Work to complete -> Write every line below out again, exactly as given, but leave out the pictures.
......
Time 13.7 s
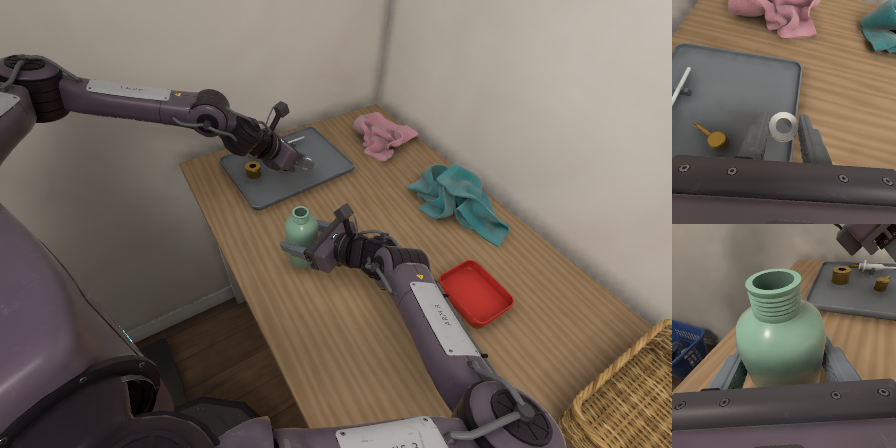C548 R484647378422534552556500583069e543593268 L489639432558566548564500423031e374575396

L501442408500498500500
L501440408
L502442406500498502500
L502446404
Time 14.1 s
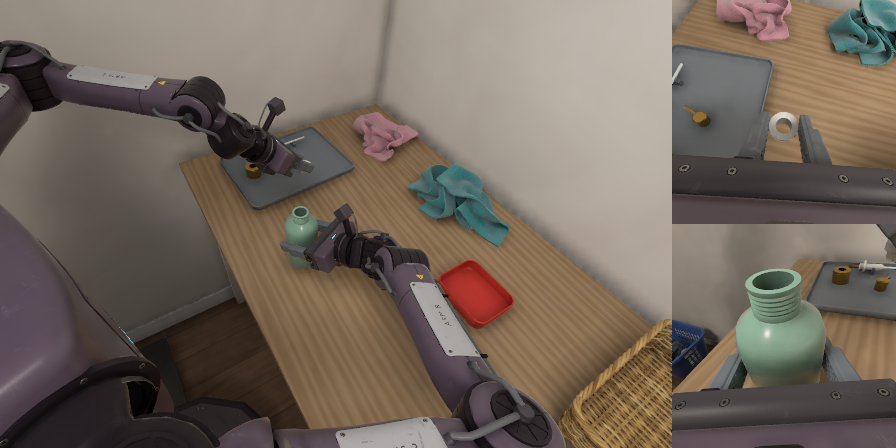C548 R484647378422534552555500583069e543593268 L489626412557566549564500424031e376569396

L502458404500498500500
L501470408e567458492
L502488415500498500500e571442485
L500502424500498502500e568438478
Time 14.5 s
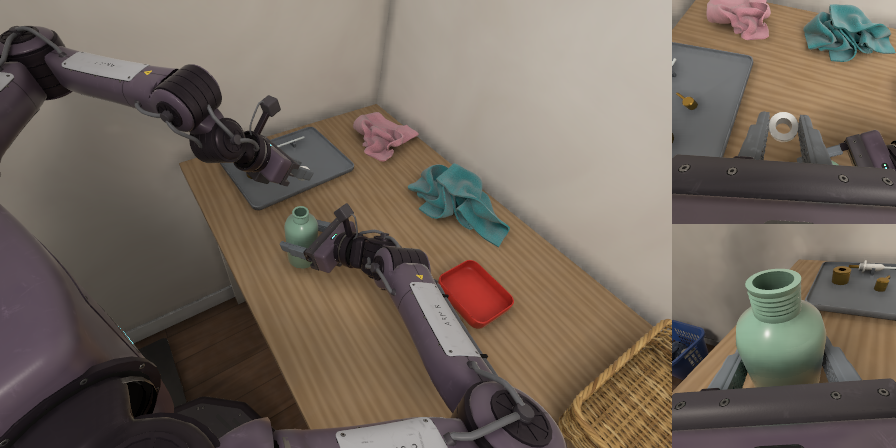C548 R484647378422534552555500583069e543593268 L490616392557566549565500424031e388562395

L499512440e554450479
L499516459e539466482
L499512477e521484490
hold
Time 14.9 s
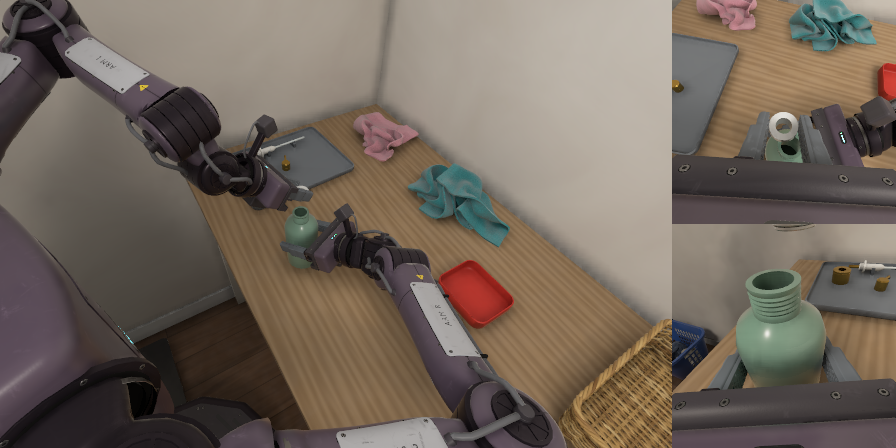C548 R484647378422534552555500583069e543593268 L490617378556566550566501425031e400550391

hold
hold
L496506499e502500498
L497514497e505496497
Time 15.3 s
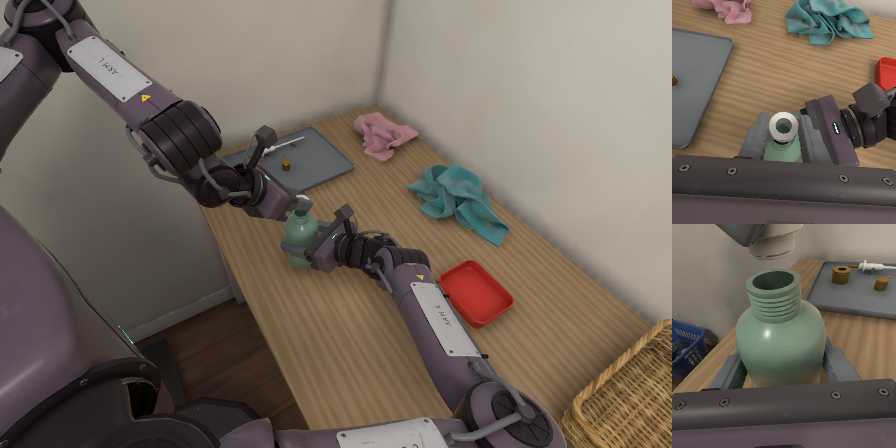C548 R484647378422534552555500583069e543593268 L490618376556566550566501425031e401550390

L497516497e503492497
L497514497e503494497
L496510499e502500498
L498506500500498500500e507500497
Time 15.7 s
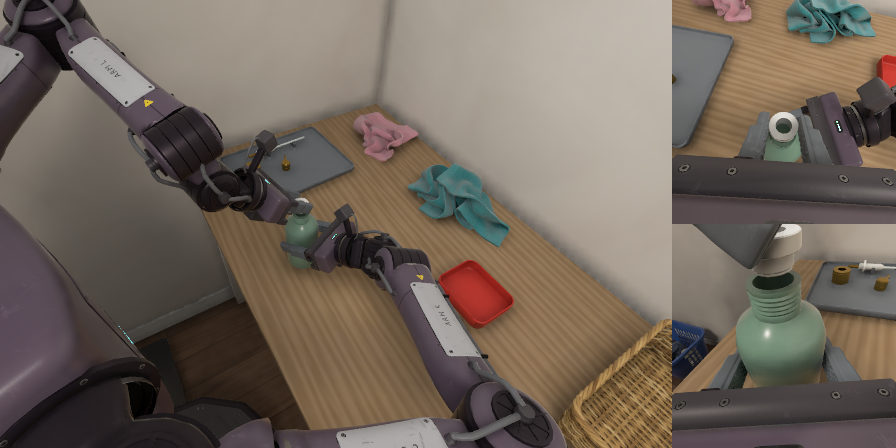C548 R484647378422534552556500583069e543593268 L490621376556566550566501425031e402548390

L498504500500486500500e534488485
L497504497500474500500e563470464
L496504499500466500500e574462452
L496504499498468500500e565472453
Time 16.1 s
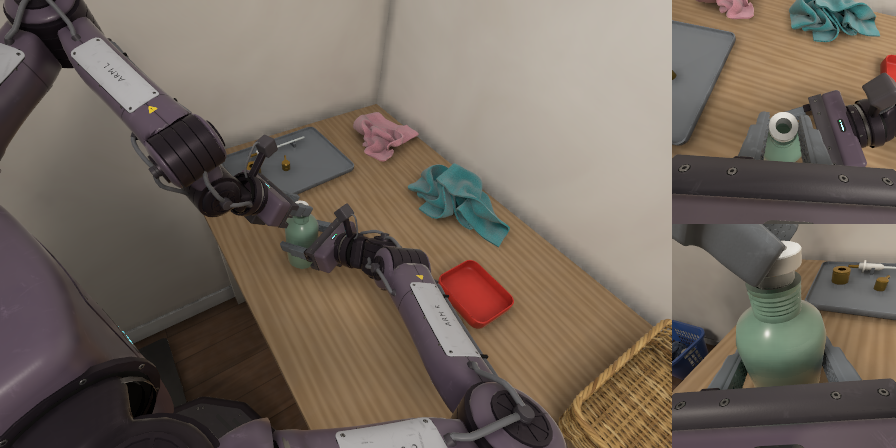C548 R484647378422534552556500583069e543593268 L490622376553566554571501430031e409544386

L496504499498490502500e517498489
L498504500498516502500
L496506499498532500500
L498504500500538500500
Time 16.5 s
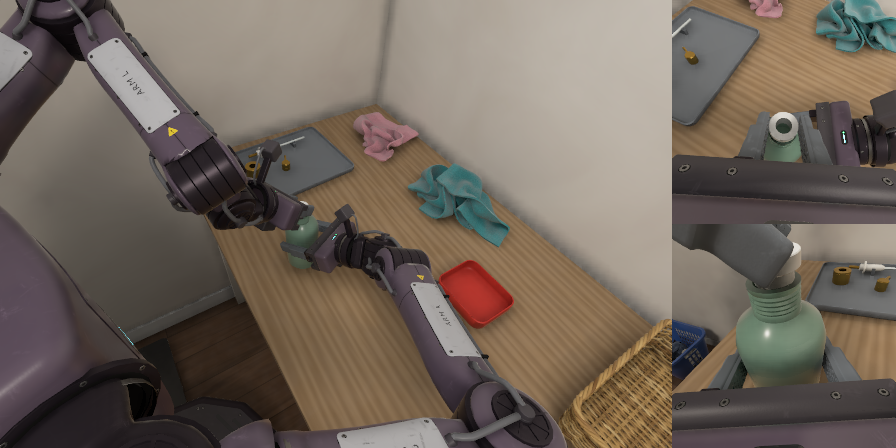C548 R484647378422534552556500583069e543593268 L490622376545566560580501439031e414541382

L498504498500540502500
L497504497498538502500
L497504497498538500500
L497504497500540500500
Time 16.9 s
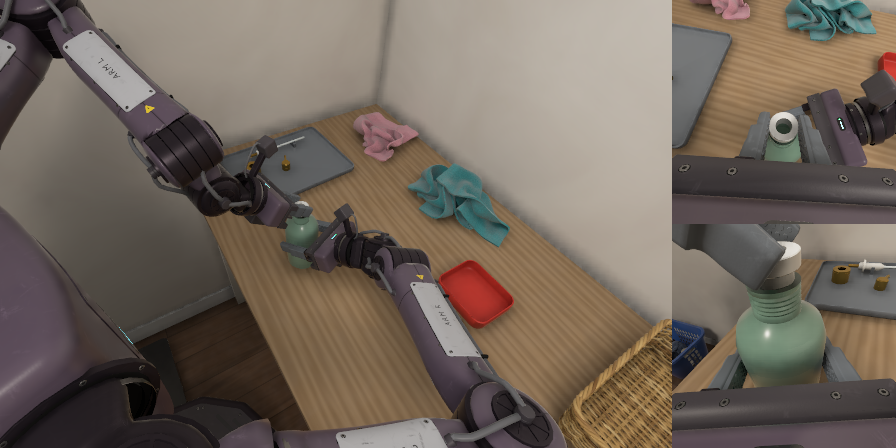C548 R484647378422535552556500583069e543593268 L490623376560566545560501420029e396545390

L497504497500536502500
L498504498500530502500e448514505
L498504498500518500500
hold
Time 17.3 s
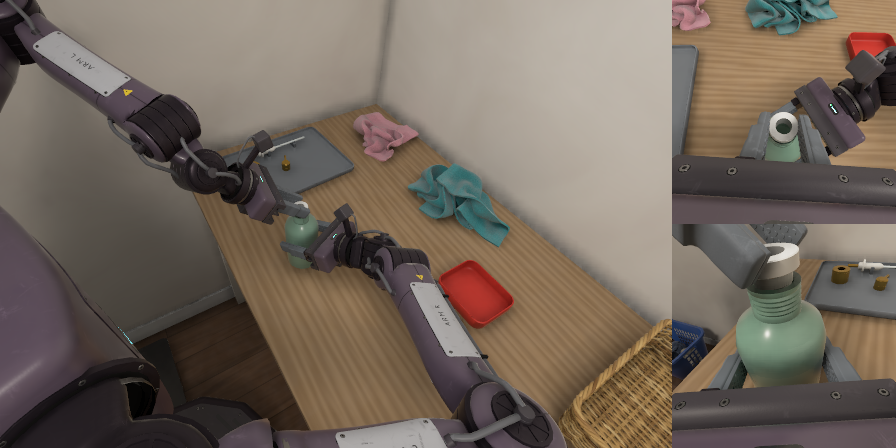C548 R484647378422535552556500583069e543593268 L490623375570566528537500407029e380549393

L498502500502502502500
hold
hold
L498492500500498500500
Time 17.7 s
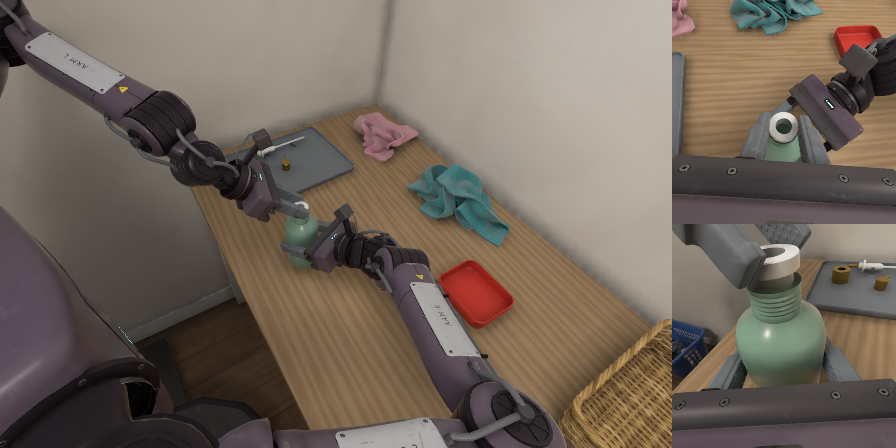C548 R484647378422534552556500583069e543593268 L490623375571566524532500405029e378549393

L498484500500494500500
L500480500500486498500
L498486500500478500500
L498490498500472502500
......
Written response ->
Time 13.7 s
C548 R484647378422534552556500583069e543593268 L489639432558566548564500423031e374575396

L501442408500498500500
L501440408
L502442406500498502500
L502446404
Time 14.1 s
C548 R484647378422534552555500583069e543593268 L489626412557566549564500424031e376569396

L502458404500498500500
L501470408e567458492
L502488415500498500500e571442485
L500502424500498502500e568438478
Time 14.5 s
C548 R484647378422534552555500583069e543593268 L490616392557566549565500424031e388562395

L499512440e554450479
L499516459e539466482
L499512477e521484490
hold
Time 14.9 s
C548 R484647378422534552555500583069e543593268 L490617378556566550566501425031e400550391

hold
hold
L496506499e502500498
L497514497e505496497
Time 15.3 s
C548 R484647378422534552555500583069e543593268 L490618376556566550566501425031e401550390

L497516497e503492497
L497514497e503494497
L496510499e502500498
L498506500500498500500e507500497
Time 15.7 s
C548 R484647378422534552556500583069e543593268 L490621376556566550566501425031e402548390

L498504500500486500500e534488485
L497504497500474500500e563470464
L496504499500466500500e574462452
L496504499498468500500e565472453
Time 16.1 s
C548 R484647378422534552556500583069e543593268 L490622376553566554571501430031e409544386

L496504499498490502500e517498489
L498504500498516502500
L496506499498532500500
L498504500500538500500
Time 16.5 s
C548 R484647378422534552556500583069e543593268 L490622376545566560580501439031e414541382

L498504498500540502500
L497504497498538502500
L497504497498538500500
L497504497500540500500
Time 16.9 s
C548 R484647378422535552556500583069e543593268 L490623376560566545560501420029e396545390

L497504497500536502500
L498504498500530502500e448514505
L498504498500518500500
hold
Time 17.3 s
C548 R484647378422535552556500583069e543593268 L490623375570566528537500407029e380549393

L498502500502502502500
hold
hold
L498492500500498500500
Time 17.7 s
C548 R484647378422534552556500583069e543593268 L490623375571566524532500405029e378549393

L498484500500494500500
L500480500500486498500
L498486500500478500500
L498490498500472502500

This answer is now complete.